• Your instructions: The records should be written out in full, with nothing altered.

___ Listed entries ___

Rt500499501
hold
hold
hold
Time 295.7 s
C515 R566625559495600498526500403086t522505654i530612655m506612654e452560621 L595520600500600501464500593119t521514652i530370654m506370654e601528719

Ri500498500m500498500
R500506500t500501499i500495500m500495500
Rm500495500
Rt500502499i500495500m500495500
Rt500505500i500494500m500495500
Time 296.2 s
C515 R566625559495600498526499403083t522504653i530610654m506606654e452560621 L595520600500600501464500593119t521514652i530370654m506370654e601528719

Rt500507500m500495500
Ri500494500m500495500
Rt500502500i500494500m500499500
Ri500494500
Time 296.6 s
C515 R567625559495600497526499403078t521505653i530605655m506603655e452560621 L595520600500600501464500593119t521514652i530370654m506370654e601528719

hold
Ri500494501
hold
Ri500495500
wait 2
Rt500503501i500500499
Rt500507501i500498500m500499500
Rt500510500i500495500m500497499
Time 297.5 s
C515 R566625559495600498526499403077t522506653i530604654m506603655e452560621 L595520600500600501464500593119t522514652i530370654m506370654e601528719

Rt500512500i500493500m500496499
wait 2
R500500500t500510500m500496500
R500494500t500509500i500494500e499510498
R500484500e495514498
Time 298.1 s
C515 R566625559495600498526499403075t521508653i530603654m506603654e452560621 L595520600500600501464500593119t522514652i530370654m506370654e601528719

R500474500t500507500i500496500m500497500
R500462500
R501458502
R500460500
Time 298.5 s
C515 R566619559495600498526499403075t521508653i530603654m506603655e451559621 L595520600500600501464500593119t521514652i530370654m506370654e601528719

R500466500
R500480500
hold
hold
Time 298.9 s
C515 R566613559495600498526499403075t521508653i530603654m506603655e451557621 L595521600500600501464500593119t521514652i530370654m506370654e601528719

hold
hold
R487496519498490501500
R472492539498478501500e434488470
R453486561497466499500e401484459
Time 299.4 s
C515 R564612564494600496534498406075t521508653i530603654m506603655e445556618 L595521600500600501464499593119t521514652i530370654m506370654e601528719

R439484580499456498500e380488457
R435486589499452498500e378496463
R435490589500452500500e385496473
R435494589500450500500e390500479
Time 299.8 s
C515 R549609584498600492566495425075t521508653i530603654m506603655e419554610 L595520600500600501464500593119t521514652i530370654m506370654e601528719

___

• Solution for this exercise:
Rt500499501
hold
hold
hold
Time 295.7 s
C515 R566625559495600498526500403086t522505654i530612655m506612654e452560621 L595520600500600501464500593119t521514652i530370654m506370654e601528719

Ri500498500m500498500
R500506500t500501499i500495500m500495500
Rm500495500
Rt500502499i500495500m500495500
Rt500505500i500494500m500495500
Time 296.2 s
C515 R566625559495600498526499403083t522504653i530610654m506606654e452560621 L595520600500600501464500593119t521514652i530370654m506370654e601528719

Rt500507500m500495500
Ri500494500m500495500
Rt500502500i500494500m500499500
Ri500494500
Time 296.6 s
C515 R567625559495600497526499403078t521505653i530605655m506603655e452560621 L595520600500600501464500593119t521514652i530370654m506370654e601528719

hold
Ri500494501
hold
Ri500495500
wait 2
Rt500503501i500500499
Rt500507501i500498500m500499500
Rt500510500i500495500m500497499
Time 297.5 s
C515 R566625559495600498526499403077t522506653i530604654m506603655e452560621 L595520600500600501464500593119t522514652i530370654m506370654e601528719

Rt500512500i500493500m500496499
wait 2
R500500500t500510500m500496500
R500494500t500509500i500494500e499510498
R500484500e495514498
Time 298.1 s
C515 R566625559495600498526499403075t521508653i530603654m506603654e452560621 L595520600500600501464500593119t522514652i530370654m506370654e601528719

R500474500t500507500i500496500m500497500
R500462500
R501458502
R500460500
Time 298.5 s
C515 R566619559495600498526499403075t521508653i530603654m506603655e451559621 L595520600500600501464500593119t521514652i530370654m506370654e601528719

R500466500
R500480500
hold
hold
Time 298.9 s
C515 R566613559495600498526499403075t521508653i530603654m506603655e451557621 L595521600500600501464500593119t521514652i530370654m506370654e601528719

hold
hold
R487496519498490501500
R472492539498478501500e434488470
R453486561497466499500e401484459
Time 299.4 s
C515 R564612564494600496534498406075t521508653i530603654m506603655e445556618 L595521600500600501464499593119t521514652i530370654m506370654e601528719

R439484580499456498500e380488457
R435486589499452498500e378496463
R435490589500452500500e385496473
R435494589500450500500e390500479
Time 299.8 s
C515 R549609584498600492566495425075t521508653i530603654m506603655e419554610 L595520600500600501464500593119t521514652i530370654m506370654e601528719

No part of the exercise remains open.